12. The method of Claim 11 consisting of the additional step of screening the milled crystalline dextrose prior to conditioning.

13. A continuous method of making a free flowing, handleable, composition stable, anhydrous high dextrose bearing product having less than about 0.5% total moisture from a concentrated starch hydrolyzate having a dry substance concentration of from about 92% to about 99% by weight and a temperature from about 90°C to about 135°C consisting of the steps of mixing said concentrated starch hydrolyzate for a residence time from about 1 minute to about 1 hour at a temperature from about 80°C to about 110°C to produce a crushed crystalline dextrose, milling said crushed crystalline dextrose, and conditioning the milled crystalline dextrose in a fluidized bed for from about 7 minutes to about 45 minutes at a temperature from about 65°C to about 120°C followed by cooling to less than about 35°C.

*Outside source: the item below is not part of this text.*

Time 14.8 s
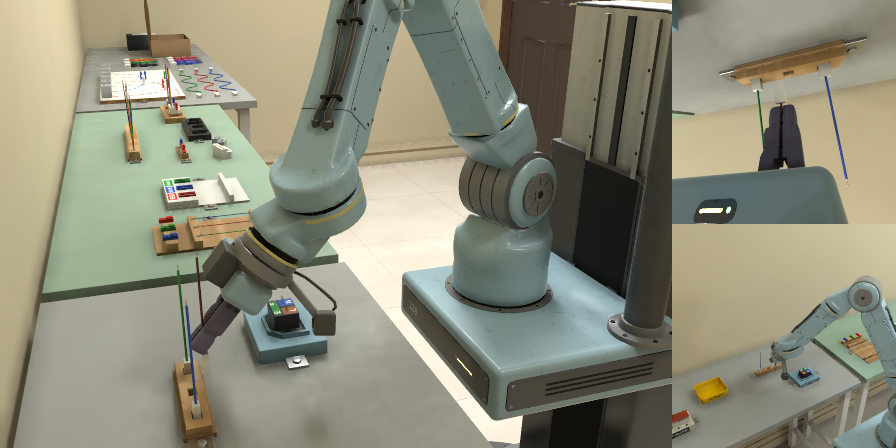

14. The method of Claim 13 consisting of the additional step of screening the milled dextrose prior to conditioning.

15. A free flowing, handleable, composition stable, anhydrous high dextrose bearing product having less than about 0.5% total moisture prepared by mixing a concentrated starch hydrolyzate having a dry substance concentration of from about 92% to about 99% by weight for from about 1 minute to about 1 hour at a temperature from about 80°C to about 110°C to produce a crushed crystalline dextrose, milling said crushed crystallin dextrose, and conditioning the milled crystalline dextrose in a fluidized bed for from about 7 minutes to about 45 minutes at a temperature from about 65°C to about 120°C followed by cooling to less than about 35°C.

16. The composition of Claim 15 wherein seeding with a seed material selected from the group consisting of crystalline sugar, crushed crystalline dextrose and free flowing, handleable dextrose is carried out simultaneously with mixing.

17. The composition of Claim 15 or 16 wherein the concentrated starch hydrolyzate is at a temperature from about 90°C to about 135°C prior to mixing.

18. The composition of Claim 15 or 16 wherein the milled crystalline dextrose is screened prior to conditioning.